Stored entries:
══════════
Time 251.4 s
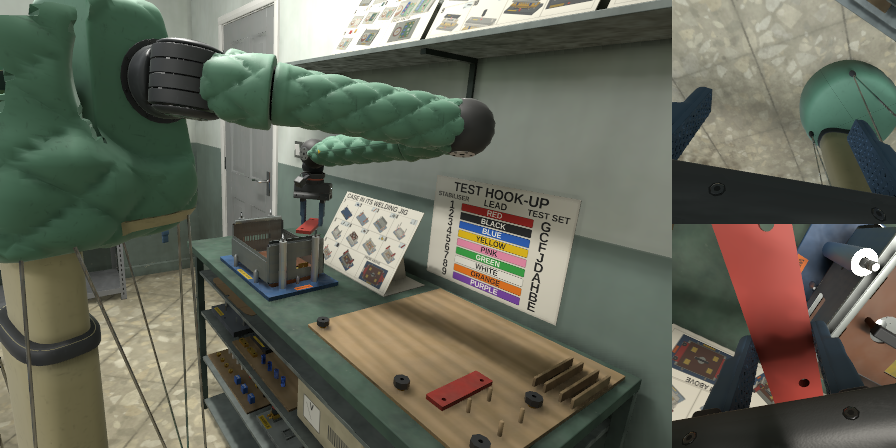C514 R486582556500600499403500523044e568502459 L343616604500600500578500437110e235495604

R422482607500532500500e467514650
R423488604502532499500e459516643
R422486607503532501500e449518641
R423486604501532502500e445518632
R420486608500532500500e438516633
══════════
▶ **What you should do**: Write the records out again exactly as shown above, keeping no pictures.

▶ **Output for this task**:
Time 251.4 s
C514 R486582556500600499403500523044e568502459 L343616604500600500578500437110e235495604

R422482607500532500500e467514650
R423488604502532499500e459516643
R422486607503532501500e449518641
R423486604501532502500e445518632
R420486608500532500500e438516633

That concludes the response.